I was amazed that this person still had any kind of trust in me. Did he not realize that the treatment I prescribed a couple of months ago had completely failed to work for him? Did he realize he’d almost been paralyzed due to disease progression? It’s true that there is no guarantee that any given medicine will work for myeloma, but still….
We talked options again. I told him that we should try more standard chemotherapy regimens and then a stem cell transplant. He listened carefully, and nodded in agreement. We talked about my son again, and then he left to start treatment at home.
Charlie’s next year was not pleasant. Two different types of chemotherapy regimens failed to work. His bone marrow was packed with myeloma, and a heroic attempt to harvest his stem cells failed. This was November 2001, and all we had after 2 years was myeloma refractory to everything we tried and no real options on the table.
Each time they returned, I was constantly jolted by the love and affection of this family. As always, Charlie was full of hope and joy. He was imperturbable.
Rebounding From Failure
I am no stranger to failure. I’d desperately wanted to be a doctor, but for 2 years every medical school in India that I applied to had turned me down. I finally got accepted into medical school after 3 years.
Failing to get into medical school is a setback; failing to respond to myeloma is not the type of failure I could have possibly rebounded from. And here was Charlie, happy and peaceful amidst the worst possible situation.
There was one faint ray of hope. We were just opening a trial of PS-341, a new drug that had shown promise in two patients with myeloma. It was from a new drug class, one that had not been tested in humans before, called proteasome inhibitors. In simple terms, it wrecks the garbage disposal system of the cell, leading to accumulation of unwanted proteins and eventually tumor cell death.
I hesitantly brought this option forward to Charlie. I was nervous, considering what had happened in the thalidomide trial. By now, I should have known not to worry. Charlie was thrilled with the idea.
“Let’s do it,” he said,, and crushed my hand one more time.
What followed was nothing short of a miracle. He responded dramatically to the new drug. Although the median duration of response in this trial and many others subsequently was only a few months, Charlie had a sustained response as long as he stayed on the therapy.
Months passed, years passed, and he continued to respond. PS-341 was the blockbuster drug for myeloma that was eventually named bortezomib (Velcade). The trial was over, but Charlie’s response was not. We were able to switch him to a commercial drug.
Over the next 10 years, I saw Charlie and his family many times. He always chuckled with every firm handshake. He never met my kids in person, but he watched them grow by looking at pictures on my computer and then on my phone. He never met my wife, but he always asked about her.

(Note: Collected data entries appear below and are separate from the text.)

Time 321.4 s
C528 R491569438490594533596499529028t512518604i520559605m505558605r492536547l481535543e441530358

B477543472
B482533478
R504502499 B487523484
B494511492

By 2012, however, we slowly started to lose the battle. In the last year of his life, I watched Charlie slowly lose weight and lose color but never hope. A month before he died, he stopped by to thank me and asked his son to take a picture of the two of us, which I cherish. His death saddened me, but it gave me an opportunity to reflect on the things I learned from him.
The Lesson of True Imperturbability
Charlie taught me a lot about hope, trust, and determination. But most importantly, he taught me aequanimitas—true imperturbability, not just an external show of calm, but calmness and peace of mind internally. I’d read William Osler’s essay “Aequanimitas” as a medical student. Dr. Osler wanted physicians not only to appear to be imperturbable, but also to be truly in that frame of mind internally, without sacrificing empathy. This was a difficult concept to put into practice. As much as I was reminded of it, I always found myself being exactly the opposite.
Now, Charlie—and many other patients like him, despite all the challenges and realities of cancer—had showed me the path to equanimity. ■
Dr. Rajkumar is Professor of Medicine and Chair of the Myeloma, Amyloidosis, Dysproteinemia Group at Mayo Clinic in Rochester, Minnesota.